Search code examples
phpodtopentbstinybutstrong

Error on variable with XML tags when parsing ODT files


I'm implementing TinyButStrong / OpenTBS in a system that needs to process ODT documents and I'm facing an issue with a specific template that has tags inside the variable name.

The situation is as follows:

The template part:

enter image description here

The relevant part of content.xml

<table:table-cell table:style-name="Table3.A1" office:value-type="string">
  <text:p text:style-name="P22">Tipo de documento</text:p>
  <text:p text:style-name="P29">
    <text:span text:style-name="T7">
     [b.</text:span>tipoDocumento<text:span text:style-name="T7">]
    </text:span>
  </text:p>
</table:table-cell>

As you can see, the variable name is </text:span>tipoDocumento<text:span text:style-name="T7">. The document was edited in LibreOffice and for some unknown reason the tags were added.

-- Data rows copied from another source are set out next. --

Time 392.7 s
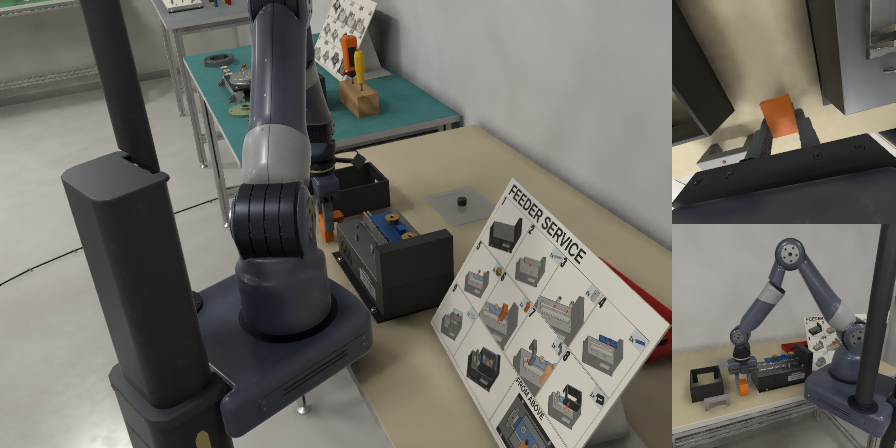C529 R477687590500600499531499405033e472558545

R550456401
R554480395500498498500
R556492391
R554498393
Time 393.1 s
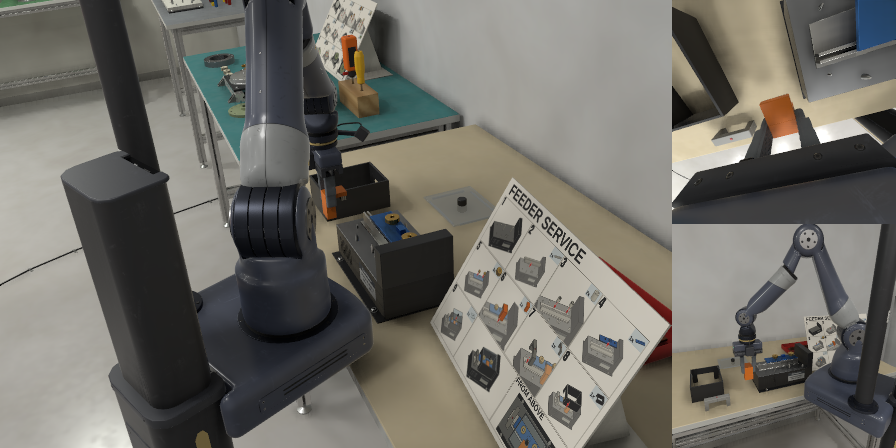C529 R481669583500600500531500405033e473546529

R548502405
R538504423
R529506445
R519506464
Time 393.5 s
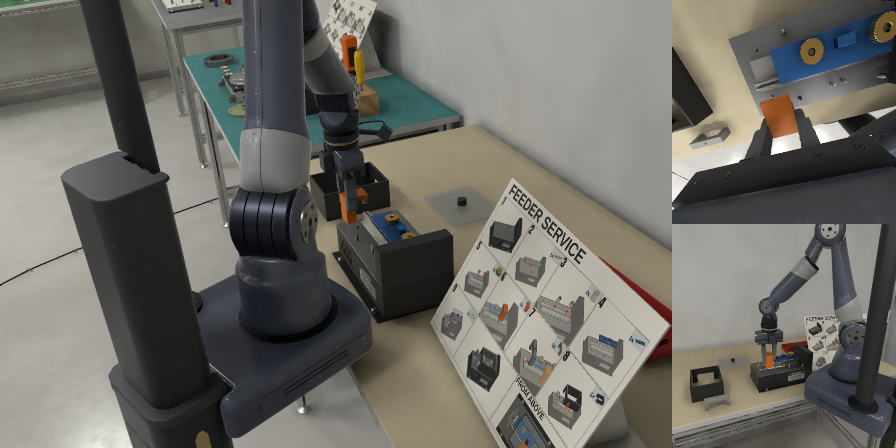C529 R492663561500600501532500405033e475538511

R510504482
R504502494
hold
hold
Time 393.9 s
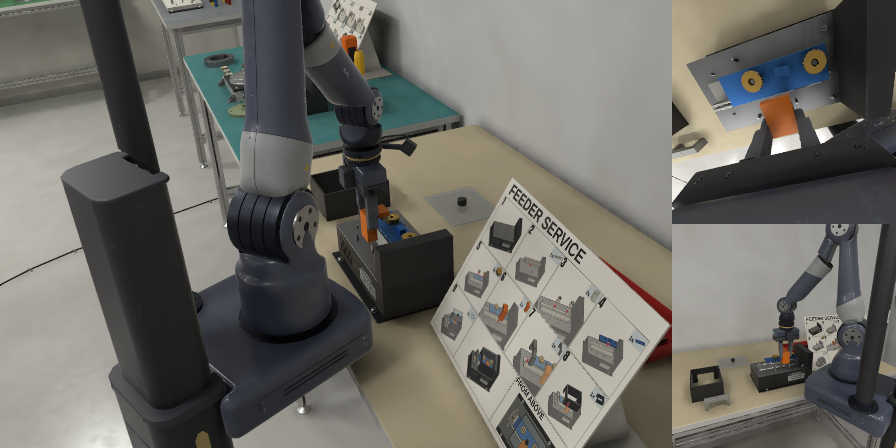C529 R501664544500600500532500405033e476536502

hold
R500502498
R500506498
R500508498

I thought I could pass the full variable name (with the tags included) and OpenTBS would correctly parse the value, so I tried the following:

$data = ['</text:span>tipoDocumento<text:span text:style-name="T7">' => 'somevalue'];
$tbs = new clsTinyButStrong;
$tbs->Plugin(TBS_INSTALL, OPENTBS_PLUGIN);
$tbs->LoadTemplate($templatePath, OPENTBS_ALREADY_UTF8);
// Note that we need to send an array of arrays to $data,
$tbs->MergeBlock($block, 'array', [$data]);

But this results in a TBS error:

<b>TinyButStrong Error</b> in field &#91;b.</text:span>tipoDocumento<text:span text:style-name...]: item '&lt;/text:span&gt;tipoDocumento&lt;text:span text:style-name' is not an existing key in the array. <em>This message can be cancelled using parameter 'noerr'.</em>

I've done some debugging and figured that, at the core tbs_class.php, line 1177 (in meth_Locator_Replace(), which is where the error is throwed), the content of $Loc->SubLst[$i] is </text:span>tipoDocumento<text:span text:style-name, which doesn't match the value in my array.

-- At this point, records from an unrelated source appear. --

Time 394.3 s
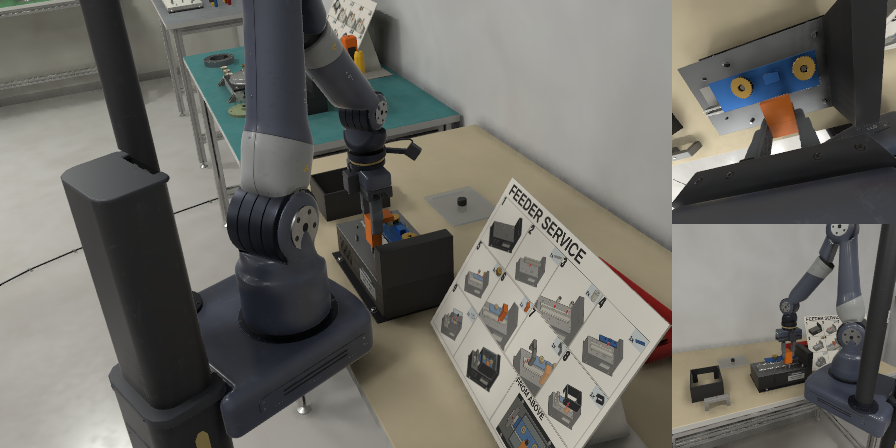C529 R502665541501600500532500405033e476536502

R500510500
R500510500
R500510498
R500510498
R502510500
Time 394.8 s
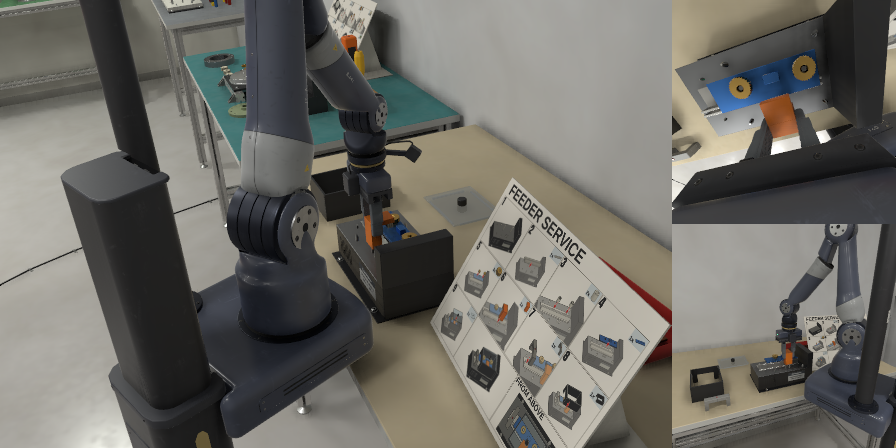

So, I'm assuming that for some reason, TBS is exploding the index by the equal sign (=) which causes this issue. So,

  1. Is this on purpose?
  2. Can this be fixed (in case of a bug) to allow tags with equal signs?
  3. Is there a better way to avoid tags in variablesor is there a way t avoid this in LibreOffice?

Solution

  • @Skrol29's answer is the most reliable solution.

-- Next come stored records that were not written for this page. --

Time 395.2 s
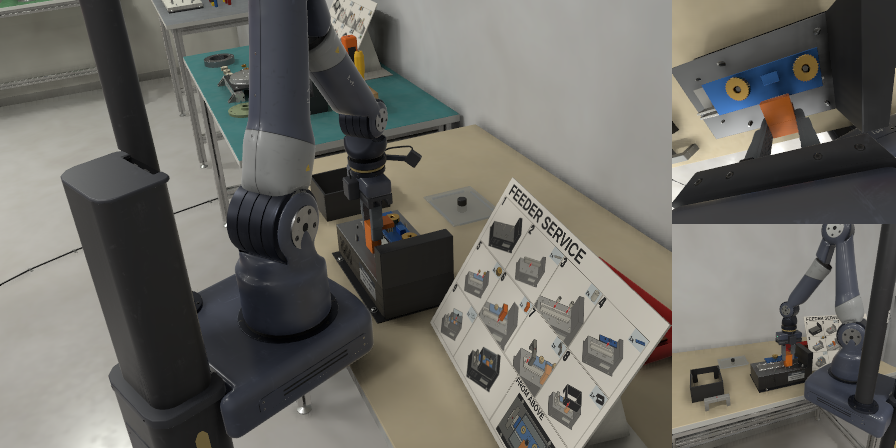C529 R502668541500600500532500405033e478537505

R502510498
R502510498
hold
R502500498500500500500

    However, one of the reasons we're using templates is to enable the end users to edit them, and it won't be easy to explain them why they need to do that, because there's no visual changes in LibreOffice (or Microsoft Office, for that matter).

    So, I ended up parsing the template source before saving it, thus removing all XML tags from the variables.

    This is the code I use whenever a new template file is uploaded:

    // Create a temporary file, only to load it with TBS
    // $fileContents is the binary file contents and $extensao is the file extension
    $filePath = intranet_storage_path(sha1($fileContents) . '.' . $extensao, 'tmp');
    // Store the binary contents in the file path
    file_put_contents($filePath, $fileContents);
    
    // Create a new TBS instance and load OpenTBS
    $tbs = new clsTinyButStrong;
    $tbs->Plugin(TBS_INSTALL, OPENTBS_PLUGIN);
    
    // Load the temporary file
    $tbs->LoadTemplate($filePath, OPENTBS_ALREADY_UTF8);
    
    // Find all variables (the only block name is 'b')
    preg_match_all(
        "/(\[b\.  # Start by finding a part of [ followed by the block name and a dot
        [^.\];]+  # Now we should get all characters until one of the following is found: `.` (dot), `]`, `;
        [\]|;]    # Stop the regex when a `]` or `;` is found.
        )/ix",
        $tbs->Source,
        $matches
    );
    
    // Loop through all the found variables
    $searched = $replaced = [];
    foreach ($matches[0] as $var) {
        // Fill the $searched and $replaced where $searched is the real variable name 
        // with XML tags (if they exist) and $replaced is the variable without tags
        $searched[] = $var;
        $replaced[] = strip_tags($var);
    }
    
    // Replace the contents of the Source
    $tbs->Source = str_replace($searched, $replaced, $tbs->Source);
    
    // Store the final template file with variables without XML
    $tbs->Show(OPENTBS_FILE, $filePath);
    

    I must state that this solution will result in an invalid XML when there's only a open or close tag within the variable. The following examples will break the XML (and you'll not be able to open nor parse the document):

    <text:span text:style-name="T7">[b.tipoDocumento<text:span text:style-name="T7">]</text:span>
    // OR
    <text:span text:style-name="T7">[b.</text:span>tipoDocumento]</text:span>
    

    However, from the test cases I've had, there's always an opening and closing tag (as presented in the question), so stripping them will result in a valid XML.